I wondered if it was the new game Corey was working on. “How?” I asked. “I mean, what did he do? How did these bad guys find him? So he left his name in the code? That’s a thing?”
“He learned it when he was younger.” Brandon pursed his lips and then bent his head down. He rubbed at the blond bits of hair at his temples and then across his eyebrows. “He’s way too smart. With the way our parents are, they wanted us to be on athletic teams and it was his way of rebelling. If he could be exceptionally good at something else, maybe our dad would give up demanding we participate in sports all the time.”
I bit my lip, sitting back, and crossing my arms across my chest. I’d not heard about any of their parents or any other relatives. They all knew about mine. “So your father was mean?”
“He wasn’t abusive. He was going to turn us into sport stars,” he said. “The Henshaw Twins. The trouble was neither one of us cared. We didn’t want to be recognized as a pair.

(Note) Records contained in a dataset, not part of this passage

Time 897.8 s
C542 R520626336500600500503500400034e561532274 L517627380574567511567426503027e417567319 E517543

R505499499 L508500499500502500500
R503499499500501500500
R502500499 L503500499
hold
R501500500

We wanted to be individuals and we didn’t like him telling us what to do and what to participate in. Corey didn’t like sports. I didn’t like the sports my father picked out as money-makers. I prefer surfing over basketball or football or hockey. And you can’t really succeed at a game unless you really want to be there.”
I couldn’t imagine Corey playing basketball for a living. Not that he wasn’t athletic in his own way. He was really strong. I’d watched him lift hundreds of pounds of metal, roofing material, and wood in the couple of weeks we’d spent fixing up old homes in the North Charleston area. For a nerdling, he had an admirable body. “So how did he end up with this security packet thing? Why did he even make it?”